Fernando Botero, the famous Colombian painter and sculptor, has died at 91

“My colors are those of Latin American still life. My characters are those of the Latin American middle class, whores, soldiers…”, Fernando Botero confided to Le Monde in 1985. The Colombian painter and sculptor, who became famous precisely for his characters with voluptuous shapes, is dead, announced Friday September 15 Colombian President Gustavo Petro.

“Fernando Botero, the painter of our traditions and our faults, the painter of our virtues, is dead,” he declared on the X network (formerly Twitter), without specifying the place or date of death. “The painter of our violence and our peace. Of the dove rejected a thousand times and placed a thousand times on its throne,” added President Petro, in reference to one of the artist’s emblematic animals.

Influence of pre-Columbian art

Fernando Botero was born in Medellin in 1932. Francophile, elevated to the rank of officer of the Legion of Honor in 2002 at the French Embassy in Bogota, he is considered one of the greatest Latin American artists of the 20th century. century.

The son of a sales representative, he was introduced to art very early. At the age of 15, he was already selling his bullfighting drawings at the gates of the Bogota bullring. “When I started, it was an exotic profession in Colombia, which was not well regarded and offered no future. When I told my family that I was going to dedicate myself to painting, they replied: ‘Okay, but we can’t help you,'” said the most highly rated Colombian artist in the world. .

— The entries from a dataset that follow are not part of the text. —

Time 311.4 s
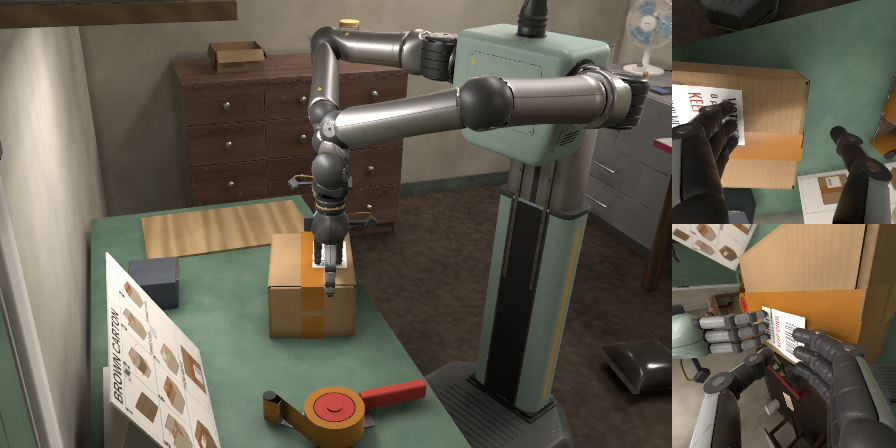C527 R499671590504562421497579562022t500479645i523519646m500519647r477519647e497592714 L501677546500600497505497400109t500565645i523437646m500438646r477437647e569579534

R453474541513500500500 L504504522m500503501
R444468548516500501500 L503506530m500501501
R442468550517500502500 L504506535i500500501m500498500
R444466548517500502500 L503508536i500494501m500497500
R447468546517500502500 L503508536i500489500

After a first individual exhibition in Bogota in the 1950s, he left for Europe, staying in Spain, France and Italy where he discovered classical art. His work is also influenced by pre-Columbian art and the frescoes of Mexico, where he later settled.

His career took off in the 1970s when he met the director of the German Museum in New York, Dietrich Malov, with whom he organized several successful exhibitions. “Totally unknown, without even a contract with a gallery in New York, I then began to be contacted by the greatest art dealers in the world,” he said.

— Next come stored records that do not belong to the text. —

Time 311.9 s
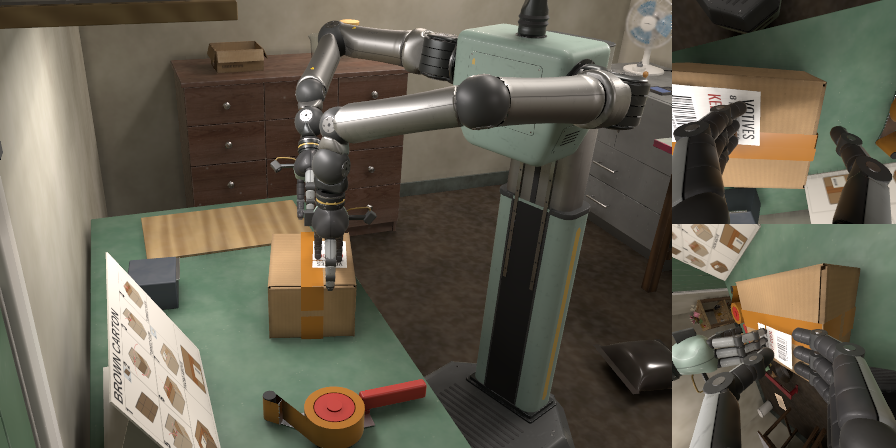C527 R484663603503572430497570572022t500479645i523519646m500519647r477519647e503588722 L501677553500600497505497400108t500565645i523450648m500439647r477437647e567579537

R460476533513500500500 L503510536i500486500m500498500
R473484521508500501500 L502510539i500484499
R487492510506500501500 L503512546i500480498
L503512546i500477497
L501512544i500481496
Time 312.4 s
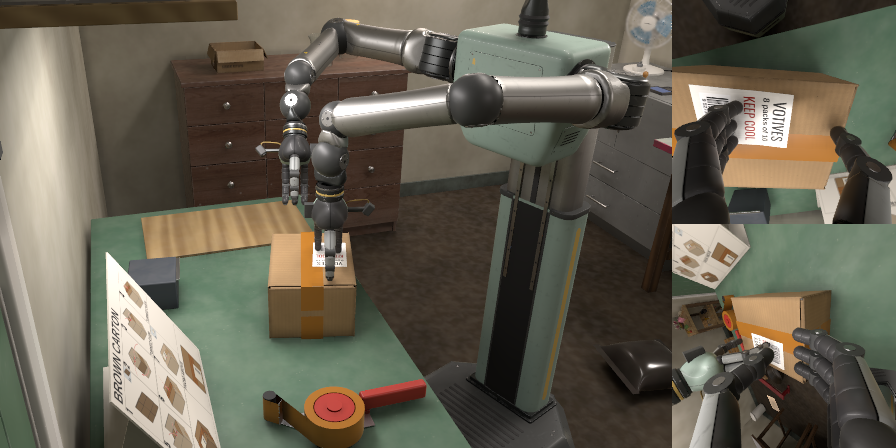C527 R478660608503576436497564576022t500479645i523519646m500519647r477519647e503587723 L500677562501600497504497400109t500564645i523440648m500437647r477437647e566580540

Extraordinary dimensions and “defender of volume”

The extraordinary dimensions of his art, which would become his trademark, were revealed in 1957 in the painting “Still Life with Mandolin”. He then painted the central sound hole (opening) of the mandolin too small, in comparison with the size of the instrument. Thus, he explained, “between the small detail and the generosity of the exterior layout, a new dimension appears, more volumetric, more monumental, more extravagant.”

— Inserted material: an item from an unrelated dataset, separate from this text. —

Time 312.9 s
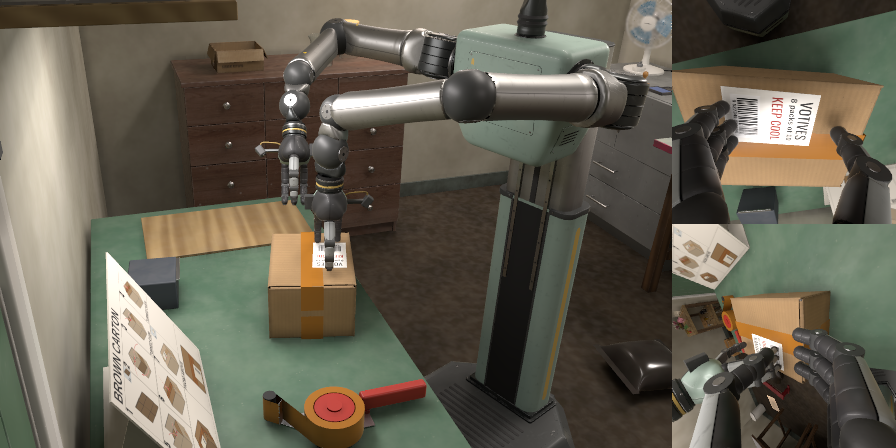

For the artist, the term “fat” did not suit his characters. A lover of the Italian Renaissance, he called himself a “defender of volume” in modern art. His sculpture, also marked by gigantism, occupied a very important place in his career, developed mainly in Pietrasanta, in Italy. For years he shared his life between this corner of Tuscany, New York, Medellin and Monaco where he continued to create.

The artist, who said he never knew what he was going to paint the next day, was inspired by the beauty, but also the torments of his country, marked by modern art. His sculpture, also marked by gigantism, occupied a very important place in his career, developed mainly in Pietrasanta, in Italy.

In 1995, a bomb placed at the foot of his sculpture “The Bird” killed 27 people in Medellin. Five years later, he donated a replica called “The Bird of Peace”. His work depicts guerrillas, earthquakes, brothels. He also painted a series on the prisoners of the American penitentiary at Abu Ghraib, in Iraq.

The artist was also a major patron, with donations estimated at more than $200 million. He gave many of his works to the museums of Medellin and Bogota, and dozens of paintings from his private collection, including Picasso, Monet, Renoir, Miro…

For his 90th birthday, his hometown dedicated an exhibition to him to say “thank you”. His works can also be seen outdoors in many cities around the world, with the artist believing that exhibitions in public spaces are a “revolutionary rapprochement” of art with the public.

Married three times, the last to the Greek sculptor Sophia Vari, the “maestro” suffered the death of one of his children, at the age of four, in a car accident.

His work, of more than 3,000 paintings and 300 sculptures, demonstrates his insatiable appetite to create. The very idea of ??abandoning the brushes “terrorists me more than death,” he said.